Now we set $x=(\log T)/(3{\log }_{2}T)$ and $b=[{\log }_{2}T]$. By the prime number theorem, $\mathcal{P}(x,b)⩽\sqrt{T}$ when T is sufficiently large. Take the choices of $x,b$ and $\delta =\ell ·{(\ell +1)}^{-1}$ into the above inequality, then we are done.$\square$

4. PROOF OF THEOREM 1

Set $N=[T^{\frac{1}{2}}]$ and let $R(t):={\sum }_{n⩽N}r(n)n^{-it}$. Define the moments as follows:

$$\begin{array}{cc}\hfill M_1(R,T)& :={\int }_T^{2T}{|R(t)|}^2\mathrm{\Phi }\left(\frac{t}{T}\right)dt,\hfill \\ \hfill M_2(R,T)& :={\int }_T^{2T}{(-1)}^{\ell }{\zeta }^{(\ell )}(1+it){|R(t)|}^2\mathrm{\Phi }\left(\frac{t}{T}\right)dt.\hfill \end{array}$$

As in [22], $\mathrm{\Phi }:\mathbb{R}\to \mathbb{R}$ denotes a smooth function, compactly supported in [1, 2], with $0⩽\mathrm{\Phi }(y)⩽1$ for all y, and $\mathrm{\Phi }(y)=1$ for $5/4⩽y⩽7/4$. Partial integration gives that $\widehat{\mathrm{\Phi }}(y){\ll }_{\nu }{|y|}^{-\nu }$ for any positive integer ν.

Also in [22], Soundararajan proved that

$$M_1(R,T)=T\widehat{\mathrm{\Phi }}(0)(1+O(T^{-1}))\sum _{n⩽N}{|r(n)|}^2.$$ (18)

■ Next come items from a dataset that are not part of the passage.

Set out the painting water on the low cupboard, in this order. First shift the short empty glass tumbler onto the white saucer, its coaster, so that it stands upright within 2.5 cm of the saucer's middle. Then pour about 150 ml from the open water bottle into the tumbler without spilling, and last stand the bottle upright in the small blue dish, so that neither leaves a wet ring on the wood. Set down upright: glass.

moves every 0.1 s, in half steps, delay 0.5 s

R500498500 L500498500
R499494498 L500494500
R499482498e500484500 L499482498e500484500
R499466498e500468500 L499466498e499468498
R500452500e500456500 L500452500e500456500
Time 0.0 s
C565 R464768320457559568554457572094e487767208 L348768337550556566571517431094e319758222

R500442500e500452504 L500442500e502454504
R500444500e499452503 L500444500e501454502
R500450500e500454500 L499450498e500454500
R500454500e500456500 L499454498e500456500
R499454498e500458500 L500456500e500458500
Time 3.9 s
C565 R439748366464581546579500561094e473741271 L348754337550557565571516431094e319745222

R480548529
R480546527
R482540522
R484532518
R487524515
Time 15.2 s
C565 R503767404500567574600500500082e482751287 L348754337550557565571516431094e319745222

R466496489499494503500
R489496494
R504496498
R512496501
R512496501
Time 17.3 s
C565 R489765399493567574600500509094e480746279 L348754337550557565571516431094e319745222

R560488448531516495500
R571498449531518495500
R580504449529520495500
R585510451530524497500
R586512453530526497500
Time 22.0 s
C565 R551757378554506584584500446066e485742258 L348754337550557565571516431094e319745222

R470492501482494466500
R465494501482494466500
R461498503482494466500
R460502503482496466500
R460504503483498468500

Since Φ is compactly supported in [1, 2], we deduce that

$$\begin{array}{c}\hfill {\int }_T^{2T}{|R(t)|}^2\sum _{k⩽T}\frac{{(\log k)}^{\ell }}{k^{1+it}}\mathrm{\Phi }\left(\frac{t}{T}\right)dt=T\sum _{m,n⩽N}\sum _{k⩽T}\frac{r(m)\overline{r(n)}}{k}{(\log k)}^{\ell }·\widehat{\mathrm{\Phi }}\left(T·\log \frac{km}{n}\right).\end{array}$$

Since $N⩽T^{\frac{1}{2}}$, for the off‐diagonal terms $km\ne n$ we have $\widehat{\mathrm{\Phi }}(T\log (km/n))\ll T^{-2}$, by the rapid decay of $\widehat{\mathrm{\Phi }}$  (see [22, p. 471]). Thus the contribution of the off‐diagonal terms $km\ne n$ to the above summands can be bounded by

$$\begin{array}{c}\hfill \ll T{\left(\sum _{n⩽N}|r(n)|\right)}^2·\sum _{k⩽T}\frac{{(\log k)}^{\ell }}{k}·T^{-2}\ll T^{-1}{(\log T)}^{\ell +1}N\sum _{n⩽N}{|r(n)|}^2.\end{array}$$

Again, by $N=[T^{\frac{1}{2}}]$, we obtain

$$\begin{array}{cc}\hfill {\int }_T^{2T}{|R(t)|}^2\sum _{k⩽T}\frac{{(\log k)}^{\ell }}{k^{1+it}}\mathrm{\Phi }\left(\frac{t}{T}\right)dt=& \widehat{\mathrm{\Phi }}(0)T\sum _{mk=n⩽\sqrt{T}}\frac{r(m)\overline{r(n)}}{k}{(\log k)}^{\ell }\hfill \\ & +O\left(T^{-\frac{1}{2}}{(\log T)}^{\ell +1}\sum _{n⩽\sqrt{T}}{|r(n)|}^2\right).\hfill \end{array}$$ (19)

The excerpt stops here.